Speaking to the inquest’s barrister, Hugo Keith KC, Mr Hancock rejected suggestions that there was a trade-off between health and economic considerations, saying: “If we don’t lock down there will be more deaths and we will have to face tougher measures.” Closing in the future.”

He added: “So, with hindsight, if we had taken urgent action in September 2020, we could have avoided for example the need to close schools, which we ultimately had to do because cases were so high by January.”

By January, the situation had become so dangerous that “every lever had to be pulled,” Hancock added.

There has been concern about the harmful impact of school closures on children – especially those from disadvantaged backgrounds.

Earlier this year, MPs warned that it could take 10 years to narrow the gap between disadvantaged children and other children to where it was before the pandemic.

In mid-October 2020, in an attempt to slow the spread of the virus, the government introduced a tier system, where different rules were implemented in regions depending on local case numbers.
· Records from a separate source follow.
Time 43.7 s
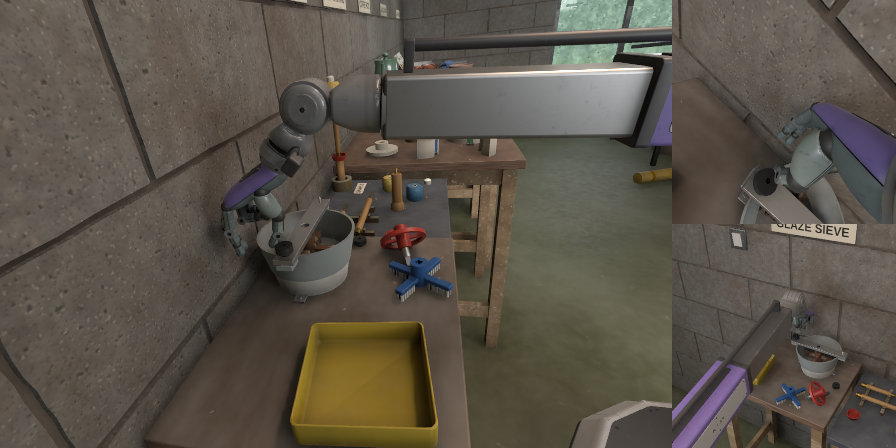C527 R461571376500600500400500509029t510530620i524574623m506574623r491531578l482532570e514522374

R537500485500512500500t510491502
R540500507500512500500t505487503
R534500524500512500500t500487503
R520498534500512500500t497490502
This was because tougher restrictions were not strong enough, he said, but also because negotiations with local leaders led to delays and confusion.

He praised Joe Anderson, who was Mayor of Liverpool at the time, saying they had been able to work together to put together an “effective” support package.
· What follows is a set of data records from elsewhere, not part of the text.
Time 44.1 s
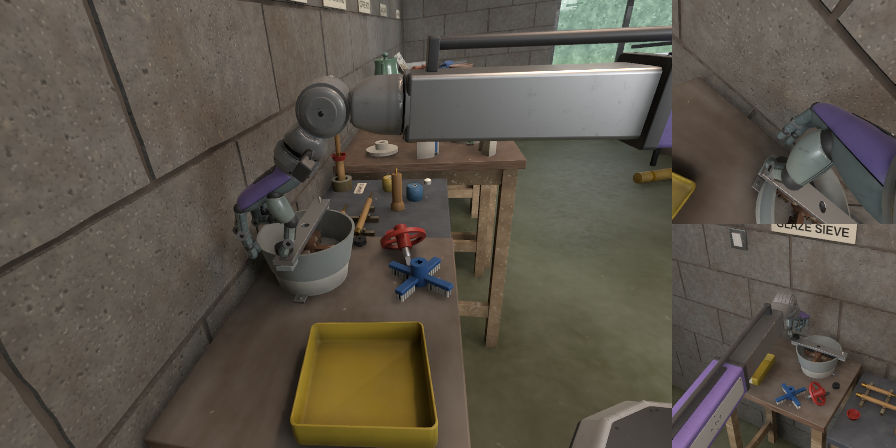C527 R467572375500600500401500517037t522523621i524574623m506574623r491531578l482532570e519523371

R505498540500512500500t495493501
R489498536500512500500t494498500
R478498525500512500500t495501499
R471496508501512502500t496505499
However, he raised eyebrows when he said Mr Anderson was “sadly, no longer with us”, even though the former mayor is still alive.
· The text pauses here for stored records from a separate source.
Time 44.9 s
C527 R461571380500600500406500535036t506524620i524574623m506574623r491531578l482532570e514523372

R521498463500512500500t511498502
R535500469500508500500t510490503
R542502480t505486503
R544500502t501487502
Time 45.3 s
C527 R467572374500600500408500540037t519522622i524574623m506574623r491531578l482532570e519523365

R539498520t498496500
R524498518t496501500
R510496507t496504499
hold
Anderson responded by posting a message on social media: “I just took my pulse and it looks like I’m still here and feeling fine.”

Comment on the photo,

Andy Burnham gave evidence to the inquiry earlier in the week

Comparing Mr Anderson to other local leaders, Mr Hancock said they were “not very constructive and in some cases not effectively helpful”.

Mr Keith KC asked whether this was what former Chief Scientific Advisor Sir Patrick Vallance was referring to when he mentioned in his memoirs the “difficult negotiations in Manchester”.

Hancock said this was the case and stressed that his comments were about local leadership, adding: “I have no quarrel with the wonderful city of Manchester.”

Greater Manchester was placed in tier three restrictions on October 20, meaning pubs and bars are closed and household mixing is restricted.

The decision sparked a dispute between Burnham and the government over the amount of financial support that should be provided to the region.

Responding to the criticism, Burnham said: “This may be Mr Hancock’s opinion, but he is wrong.

“The mayor and ten leaders in Greater Manchester, including the Conservative leader, have spent long hours trying to negotiate a deal with the government… Support them.”

“Therapy sessions”

The inquiry was shown letters in which Hancock said he wanted to make a particular announcement as soon as possible, saying: “It will leak out anyway – and the Scots will try to make their announcement first.”

He told the investigation: “Sometimes, [she] “He will leave the meeting and start communicating the decision, for example, sooner than agreed.”

He said he had a good relationship with the health ministers of Wales, Scotland and Northern Ireland, and likened their meetings to “therapy sessions”.

Ms Sturgeon appeared at the inquiry in June this year, but is expected to appear again, with public hearings continuing until 2026.

Boris Johnson and Rishi Sunak are expected to give evidence to the inquiry before the end of the year.